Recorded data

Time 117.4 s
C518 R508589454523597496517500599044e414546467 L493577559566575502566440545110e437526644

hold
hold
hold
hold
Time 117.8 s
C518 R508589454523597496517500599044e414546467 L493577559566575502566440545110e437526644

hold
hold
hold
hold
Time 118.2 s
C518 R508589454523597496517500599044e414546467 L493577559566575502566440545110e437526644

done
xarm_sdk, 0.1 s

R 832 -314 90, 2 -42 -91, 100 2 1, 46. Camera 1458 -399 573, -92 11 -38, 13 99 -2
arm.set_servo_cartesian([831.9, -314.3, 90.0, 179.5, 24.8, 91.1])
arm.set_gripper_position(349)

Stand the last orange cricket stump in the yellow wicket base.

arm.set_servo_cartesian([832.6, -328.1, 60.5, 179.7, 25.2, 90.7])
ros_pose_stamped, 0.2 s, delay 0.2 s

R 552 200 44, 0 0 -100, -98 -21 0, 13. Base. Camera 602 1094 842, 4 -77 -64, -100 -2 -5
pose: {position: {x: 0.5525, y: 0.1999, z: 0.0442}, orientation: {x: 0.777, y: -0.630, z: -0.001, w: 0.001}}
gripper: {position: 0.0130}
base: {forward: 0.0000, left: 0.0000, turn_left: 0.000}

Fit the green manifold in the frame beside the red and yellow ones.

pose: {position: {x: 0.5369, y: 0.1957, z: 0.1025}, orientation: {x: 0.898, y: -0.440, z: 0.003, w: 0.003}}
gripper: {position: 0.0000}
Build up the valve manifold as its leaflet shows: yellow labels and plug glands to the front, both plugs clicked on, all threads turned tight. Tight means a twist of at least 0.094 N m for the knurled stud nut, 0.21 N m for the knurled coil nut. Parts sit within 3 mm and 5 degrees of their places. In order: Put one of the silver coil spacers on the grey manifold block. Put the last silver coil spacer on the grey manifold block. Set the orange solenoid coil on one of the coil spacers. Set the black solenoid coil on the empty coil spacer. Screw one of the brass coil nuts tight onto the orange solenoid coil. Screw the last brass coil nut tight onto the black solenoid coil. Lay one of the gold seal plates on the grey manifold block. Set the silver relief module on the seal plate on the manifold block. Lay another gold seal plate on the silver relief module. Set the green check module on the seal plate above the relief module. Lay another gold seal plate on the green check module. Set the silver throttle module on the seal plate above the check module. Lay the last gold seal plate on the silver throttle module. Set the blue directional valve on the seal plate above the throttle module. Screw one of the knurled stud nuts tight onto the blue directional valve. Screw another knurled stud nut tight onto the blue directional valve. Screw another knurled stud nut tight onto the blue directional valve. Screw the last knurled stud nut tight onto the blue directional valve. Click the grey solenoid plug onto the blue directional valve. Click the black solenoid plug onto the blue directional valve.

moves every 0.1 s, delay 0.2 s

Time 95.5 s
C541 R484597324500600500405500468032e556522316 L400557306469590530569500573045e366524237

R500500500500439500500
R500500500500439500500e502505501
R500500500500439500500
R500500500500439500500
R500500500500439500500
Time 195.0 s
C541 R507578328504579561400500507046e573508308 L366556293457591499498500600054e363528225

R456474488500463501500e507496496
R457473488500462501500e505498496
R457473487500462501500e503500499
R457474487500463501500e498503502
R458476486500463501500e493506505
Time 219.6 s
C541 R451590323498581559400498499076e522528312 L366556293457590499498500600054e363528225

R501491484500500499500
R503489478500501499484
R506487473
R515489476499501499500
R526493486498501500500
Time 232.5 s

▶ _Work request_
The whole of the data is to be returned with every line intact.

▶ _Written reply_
Time 117.4 s
C518 R508589454523597496517500599044e414546467 L493577559566575502566440545110e437526644

hold
hold
hold
hold
Time 117.8 s
C518 R508589454523597496517500599044e414546467 L493577559566575502566440545110e437526644

hold
hold
hold
hold
Time 118.2 s
C518 R508589454523597496517500599044e414546467 L493577559566575502566440545110e437526644

done
xarm_sdk, 0.1 s

R 832 -314 90, 2 -42 -91, 100 2 1, 46. Camera 1458 -399 573, -92 11 -38, 13 99 -2
arm.set_servo_cartesian([831.9, -314.3, 90.0, 179.5, 24.8, 91.1])
arm.set_gripper_position(349)

Stand the last orange cricket stump in the yellow wicket base.

arm.set_servo_cartesian([832.6, -328.1, 60.5, 179.7, 25.2, 90.7])
ros_pose_stamped, 0.2 s, delay 0.2 s

R 552 200 44, 0 0 -100, -98 -21 0, 13. Base. Camera 602 1094 842, 4 -77 -64, -100 -2 -5
pose: {position: {x: 0.5525, y: 0.1999, z: 0.0442}, orientation: {x: 0.777, y: -0.630, z: -0.001, w: 0.001}}
gripper: {position: 0.0130}
base: {forward: 0.0000, left: 0.0000, turn_left: 0.000}

Fit the green manifold in the frame beside the red and yellow ones.

pose: {position: {x: 0.5369, y: 0.1957, z: 0.1025}, orientation: {x: 0.898, y: -0.440, z: 0.003, w: 0.003}}
gripper: {position: 0.0000}
Build up the valve manifold as its leaflet shows: yellow labels and plug glands to the front, both plugs clicked on, all threads turned tight. Tight means a twist of at least 0.094 N m for the knurled stud nut, 0.21 N m for the knurled coil nut. Parts sit within 3 mm and 5 degrees of their places. In order: Put one of the silver coil spacers on the grey manifold block. Put the last silver coil spacer on the grey manifold block. Set the orange solenoid coil on one of the coil spacers. Set the black solenoid coil on the empty coil spacer. Screw one of the brass coil nuts tight onto the orange solenoid coil. Screw the last brass coil nut tight onto the black solenoid coil. Lay one of the gold seal plates on the grey manifold block. Set the silver relief module on the seal plate on the manifold block. Lay another gold seal plate on the silver relief module. Set the green check module on the seal plate above the relief module. Lay another gold seal plate on the green check module. Set the silver throttle module on the seal plate above the check module. Lay the last gold seal plate on the silver throttle module. Set the blue directional valve on the seal plate above the throttle module. Screw one of the knurled stud nuts tight onto the blue directional valve. Screw another knurled stud nut tight onto the blue directional valve. Screw another knurled stud nut tight onto the blue directional valve. Screw the last knurled stud nut tight onto the blue directional valve. Click the grey solenoid plug onto the blue directional valve. Click the black solenoid plug onto the blue directional valve.

moves every 0.1 s, delay 0.2 s

Time 95.5 s
C541 R484597324500600500405500468032e556522316 L400557306469590530569500573045e366524237

R500500500500439500500
R500500500500439500500e502505501
R500500500500439500500
R500500500500439500500
R500500500500439500500
Time 195.0 s
C541 R507578328504579561400500507046e573508308 L366556293457591499498500600054e363528225

R456474488500463501500e507496496
R457473488500462501500e505498496
R457473487500462501500e503500499
R457474487500463501500e498503502
R458476486500463501500e493506505
Time 219.6 s
C541 R451590323498581559400498499076e522528312 L366556293457590499498500600054e363528225

R501491484500500499500
R503489478500501499484
R506487473
R515489476499501499500
R526493486498501500500
Time 232.5 s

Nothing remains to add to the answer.